From these authorities we conclude that it may not be said as a matter of law, that two or more independent reports of previously untested informers each corroborating the other, of the same criminal activity, do not constitute probable cause for an arrest or search. Such a rule appears to us to be eminently reasonable; similar information from separate unrelated sources substantially increases the probability of its credibility. [2b] We hold, therefore, that the proof before the superior court on the section 1538.5 special proceedings was sufficient to support its conclusion that probable cause existed for the issuance of the search warrant.

[4] Our holding is dispositive of the additional contention that the search warrant, and the declaration on which it was based, were on their face insufficient to establish probable cause. With the exception that the declaration did not disclose informer Jones' prior experience with marijuana all of the material evidence before the superior court was also before the magistrate; hence a stronger showing of probable cause was made to the magistrate than actually existed. While the nondisclosure of Jones' prior criminal acts is censurable it does not change the circumstance that [2 Cal. App. 3d 490] probable cause existed in fact and on the face of the supporting declaration.

[5] The remaining contention is that the information on which the search warrant was based was stale. Cited in support of this argument is Sgro v. United States, 287 U.S. 206, 210 [77 L. Ed. 260, 263, 53 S. Ct. 138, 85 A.L.R. 108], from which is quoted: "While the statute does not fix the time within which proof of probable cause must be taken by the judge or commissioner, it is manifest that the proof must be of facts so closely related to the time of the issue of the warrant as to justify a finding of probable cause at that time."

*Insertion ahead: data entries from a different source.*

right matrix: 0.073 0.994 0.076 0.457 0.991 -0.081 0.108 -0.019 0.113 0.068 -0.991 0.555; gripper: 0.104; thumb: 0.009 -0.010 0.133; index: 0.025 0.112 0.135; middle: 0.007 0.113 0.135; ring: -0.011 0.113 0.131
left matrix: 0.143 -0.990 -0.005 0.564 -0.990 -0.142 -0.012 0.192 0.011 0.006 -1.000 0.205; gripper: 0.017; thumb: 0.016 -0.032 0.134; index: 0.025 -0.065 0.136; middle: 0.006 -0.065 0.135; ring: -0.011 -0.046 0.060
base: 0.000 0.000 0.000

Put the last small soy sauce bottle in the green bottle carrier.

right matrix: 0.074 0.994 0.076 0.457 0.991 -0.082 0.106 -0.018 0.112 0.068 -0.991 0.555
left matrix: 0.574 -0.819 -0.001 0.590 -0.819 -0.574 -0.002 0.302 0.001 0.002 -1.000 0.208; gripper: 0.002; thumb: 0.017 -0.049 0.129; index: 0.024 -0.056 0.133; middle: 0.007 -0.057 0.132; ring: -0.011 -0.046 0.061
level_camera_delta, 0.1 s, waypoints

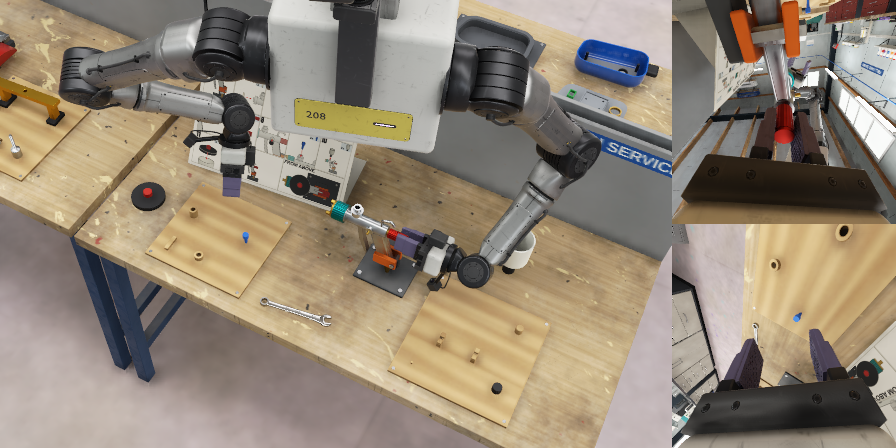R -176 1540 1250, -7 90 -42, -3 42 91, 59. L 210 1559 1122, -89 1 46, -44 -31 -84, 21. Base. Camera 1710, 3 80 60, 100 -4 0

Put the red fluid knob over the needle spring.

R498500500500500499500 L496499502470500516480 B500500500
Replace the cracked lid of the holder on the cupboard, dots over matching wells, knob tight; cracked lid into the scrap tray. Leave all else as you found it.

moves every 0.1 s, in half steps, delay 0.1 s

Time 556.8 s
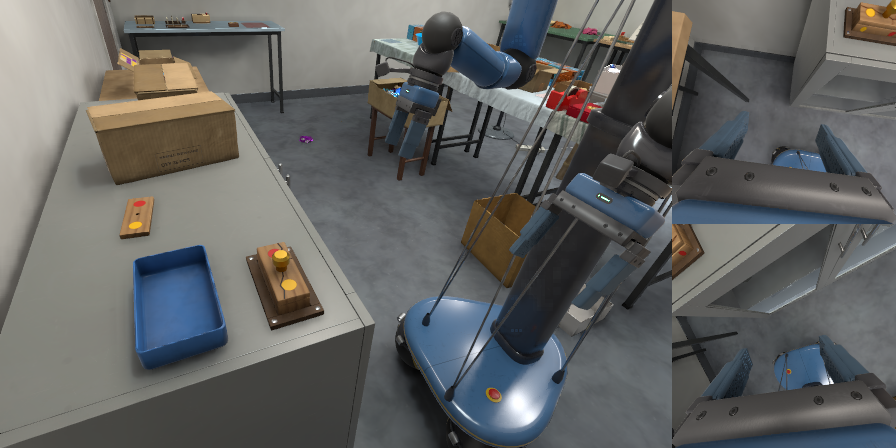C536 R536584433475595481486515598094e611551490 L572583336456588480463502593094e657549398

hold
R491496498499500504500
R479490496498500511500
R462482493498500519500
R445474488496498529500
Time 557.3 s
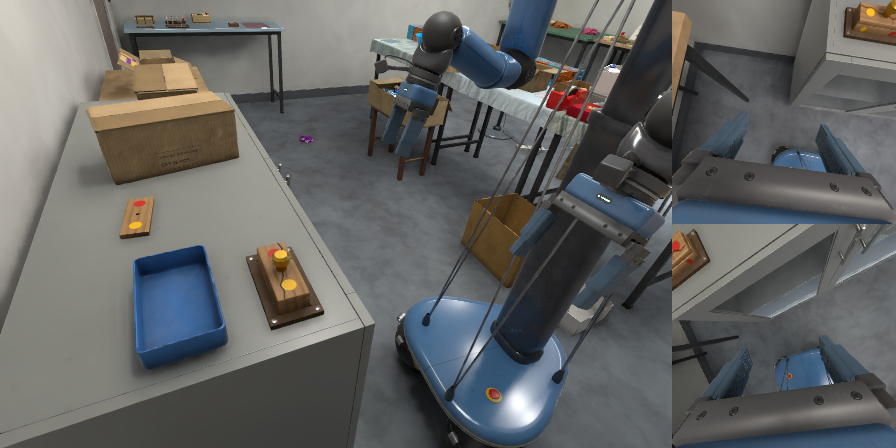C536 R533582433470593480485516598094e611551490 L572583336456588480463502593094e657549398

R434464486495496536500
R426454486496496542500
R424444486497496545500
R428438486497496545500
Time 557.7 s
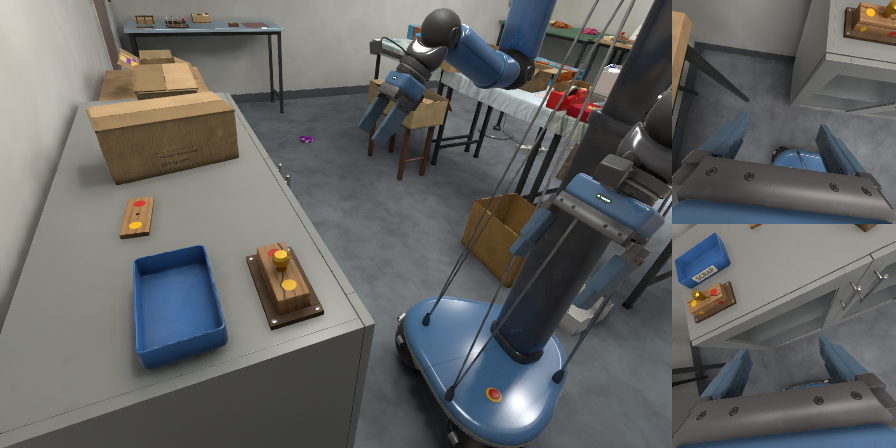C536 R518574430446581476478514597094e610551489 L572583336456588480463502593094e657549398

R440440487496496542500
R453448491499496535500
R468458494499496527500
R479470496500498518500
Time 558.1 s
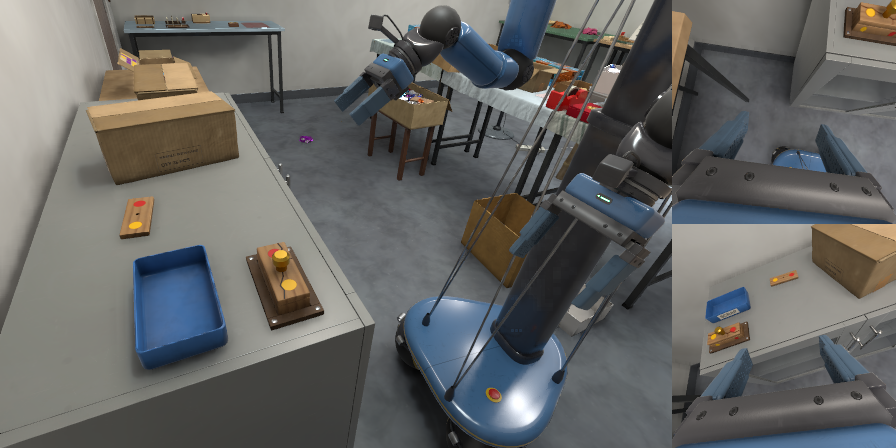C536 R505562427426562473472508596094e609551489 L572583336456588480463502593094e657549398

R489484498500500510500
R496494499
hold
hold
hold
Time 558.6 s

Jones' information related to matters occurring on May 2, 1968, while the subject of Burch's report occurred May 13, 1968. Thus nine days elapsed between the date marijuana was last seen on the premises and the issuance of the search warrant. People v. Nelson, 171 Cal. App. 2d 356, 359-360 [340 P.2d 718] (disapproved on unrelated point by People v. Butler, 64 Cal. 2d 842, 844 [52 Cal. Rptr. 4, 415 P.2d 819]) states: "While the authorities outside this state are not in accord as to how current the facts relied upon should be, an interval of not more than 20 days has never been held so unreasonable as to vitiate the search warrant; ..."

In People v. Scott, 259 Cal. App. 2d 268, 277-278 [66 Cal. Rptr. 257], a reliable informant, on May 10, observed narcotics on premises. On May 21 the informant was told that marijuana would be on the premises three days later, May 24. A search warrant was issued May 28. The appellate court stated: "We do not regard that as an unreasonable lapse of time."

Sgro v. United States, supra, 287 U.S. 206, relied upon by defendant, lends little support to his contention. There, in the face of a statute declaring a search warrant to be void if not executed within 10 days, such a warrant was "reissued" after 10 days, on the strength of the original supporting affidavit. Holding (p. 211 [77 L.Ed. at p. 263]) that "There is no provision which authorizes the commissioner to extend [the warrant's] life or to revive it" the court stated, "The issue of a second warrant is essentially a new proceeding which must have adequate support." (See comment, People v. Nelson, supra, 171 Cal. App. 2d 356, 360.)

We see no unreasonableness, certainly not as a matter of law, in the delay following the Jones report, for, as we have found, probable cause for a search warrant did not then exist. Nor may the nine-day lapse following [2 Cal. App. 3d 491] the additional information from Burch be said necessarily to preclude the warrant's issuance.

The judgment is affirmed.

Molinari, P. J., and Sims, J., concurred.